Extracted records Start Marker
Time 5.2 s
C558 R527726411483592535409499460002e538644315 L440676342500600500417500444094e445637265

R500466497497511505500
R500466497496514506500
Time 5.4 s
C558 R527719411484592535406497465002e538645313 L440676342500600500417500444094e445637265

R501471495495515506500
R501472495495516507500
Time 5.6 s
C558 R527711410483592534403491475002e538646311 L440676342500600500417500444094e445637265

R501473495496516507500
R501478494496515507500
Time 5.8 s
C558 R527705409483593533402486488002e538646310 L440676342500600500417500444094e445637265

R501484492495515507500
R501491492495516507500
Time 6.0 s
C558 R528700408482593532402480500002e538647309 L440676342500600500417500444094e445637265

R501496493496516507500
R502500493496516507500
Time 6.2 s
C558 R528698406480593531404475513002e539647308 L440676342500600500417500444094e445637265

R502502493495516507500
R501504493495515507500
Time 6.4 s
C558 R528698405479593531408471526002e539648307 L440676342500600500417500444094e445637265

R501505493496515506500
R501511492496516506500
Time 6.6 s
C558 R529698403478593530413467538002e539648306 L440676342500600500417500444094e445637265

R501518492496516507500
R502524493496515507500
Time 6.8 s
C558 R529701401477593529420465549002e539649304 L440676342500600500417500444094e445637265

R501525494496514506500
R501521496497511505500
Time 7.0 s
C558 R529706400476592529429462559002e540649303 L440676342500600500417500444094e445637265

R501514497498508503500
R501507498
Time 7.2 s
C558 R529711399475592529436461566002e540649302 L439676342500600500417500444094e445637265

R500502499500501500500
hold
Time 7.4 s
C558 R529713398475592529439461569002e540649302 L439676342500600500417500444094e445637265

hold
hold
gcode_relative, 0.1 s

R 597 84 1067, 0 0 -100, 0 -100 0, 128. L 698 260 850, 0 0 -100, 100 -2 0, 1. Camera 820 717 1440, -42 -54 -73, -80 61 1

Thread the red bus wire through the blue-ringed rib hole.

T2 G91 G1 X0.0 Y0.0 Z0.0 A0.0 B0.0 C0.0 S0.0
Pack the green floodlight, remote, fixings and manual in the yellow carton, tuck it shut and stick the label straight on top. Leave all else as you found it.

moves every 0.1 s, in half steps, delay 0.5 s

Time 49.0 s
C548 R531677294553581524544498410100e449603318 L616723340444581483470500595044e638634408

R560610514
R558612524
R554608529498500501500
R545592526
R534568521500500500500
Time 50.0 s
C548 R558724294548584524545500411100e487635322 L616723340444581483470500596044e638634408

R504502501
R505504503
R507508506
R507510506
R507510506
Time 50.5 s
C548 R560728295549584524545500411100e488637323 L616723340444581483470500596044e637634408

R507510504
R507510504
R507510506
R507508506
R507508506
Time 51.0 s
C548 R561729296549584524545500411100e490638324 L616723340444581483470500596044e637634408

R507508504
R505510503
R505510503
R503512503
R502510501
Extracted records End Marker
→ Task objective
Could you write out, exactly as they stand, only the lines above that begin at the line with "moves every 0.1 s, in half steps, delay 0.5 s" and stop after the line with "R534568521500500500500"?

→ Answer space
moves every 0.1 s, in half steps, delay 0.5 s

Time 49.0 s
C548 R531677294553581524544498410100e449603318 L616723340444581483470500595044e638634408

R560610514
R558612524
R554608529498500501500
R545592526
R534568521500500500500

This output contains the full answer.